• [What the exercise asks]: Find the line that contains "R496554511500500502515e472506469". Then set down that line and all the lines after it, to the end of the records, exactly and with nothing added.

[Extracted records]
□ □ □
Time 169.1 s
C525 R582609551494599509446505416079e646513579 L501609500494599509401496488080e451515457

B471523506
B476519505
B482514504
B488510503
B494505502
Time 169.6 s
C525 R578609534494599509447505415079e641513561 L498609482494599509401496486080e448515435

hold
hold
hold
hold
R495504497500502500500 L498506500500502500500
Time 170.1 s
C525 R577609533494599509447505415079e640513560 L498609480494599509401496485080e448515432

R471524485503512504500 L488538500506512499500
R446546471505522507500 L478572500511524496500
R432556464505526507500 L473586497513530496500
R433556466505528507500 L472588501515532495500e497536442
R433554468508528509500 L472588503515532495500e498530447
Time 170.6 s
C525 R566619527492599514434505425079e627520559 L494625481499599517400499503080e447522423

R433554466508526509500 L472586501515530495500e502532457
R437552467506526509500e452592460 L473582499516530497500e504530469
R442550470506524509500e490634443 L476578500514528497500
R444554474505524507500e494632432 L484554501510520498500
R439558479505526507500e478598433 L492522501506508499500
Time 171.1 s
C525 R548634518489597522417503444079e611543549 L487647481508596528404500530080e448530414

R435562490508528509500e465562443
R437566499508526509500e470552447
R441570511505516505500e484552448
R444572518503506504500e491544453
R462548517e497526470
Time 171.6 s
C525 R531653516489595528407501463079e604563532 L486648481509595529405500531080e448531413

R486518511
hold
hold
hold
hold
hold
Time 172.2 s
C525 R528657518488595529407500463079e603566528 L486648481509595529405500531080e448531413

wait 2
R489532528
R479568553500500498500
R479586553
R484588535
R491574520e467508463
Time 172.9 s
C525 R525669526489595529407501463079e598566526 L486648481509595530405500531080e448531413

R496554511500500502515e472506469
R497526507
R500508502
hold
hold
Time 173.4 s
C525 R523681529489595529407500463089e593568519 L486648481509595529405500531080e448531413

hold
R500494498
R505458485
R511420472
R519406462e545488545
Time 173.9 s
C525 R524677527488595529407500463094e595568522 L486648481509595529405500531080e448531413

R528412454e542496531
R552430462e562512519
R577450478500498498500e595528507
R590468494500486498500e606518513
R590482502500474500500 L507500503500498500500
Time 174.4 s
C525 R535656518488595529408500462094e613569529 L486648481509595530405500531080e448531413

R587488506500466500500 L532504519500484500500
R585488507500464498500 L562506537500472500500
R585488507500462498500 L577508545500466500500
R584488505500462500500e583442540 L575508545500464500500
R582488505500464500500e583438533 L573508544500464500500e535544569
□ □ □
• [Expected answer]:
R496554511500500502515e472506469
R497526507
R500508502
hold
hold
Time 173.4 s
C525 R523681529489595529407500463089e593568519 L486648481509595529405500531080e448531413

hold
R500494498
R505458485
R511420472
R519406462e545488545
Time 173.9 s
C525 R524677527488595529407500463094e595568522 L486648481509595529405500531080e448531413

R528412454e542496531
R552430462e562512519
R577450478500498498500e595528507
R590468494500486498500e606518513
R590482502500474500500 L507500503500498500500
Time 174.4 s
C525 R535656518488595529408500462094e613569529 L486648481509595530405500531080e448531413

R587488506500466500500 L532504519500484500500
R585488507500464498500 L562506537500472500500
R585488507500462498500 L577508545500466500500
R584488505500462500500e583442540 L575508545500464500500
R582488505500464500500e583438533 L573508544500464500500e535544569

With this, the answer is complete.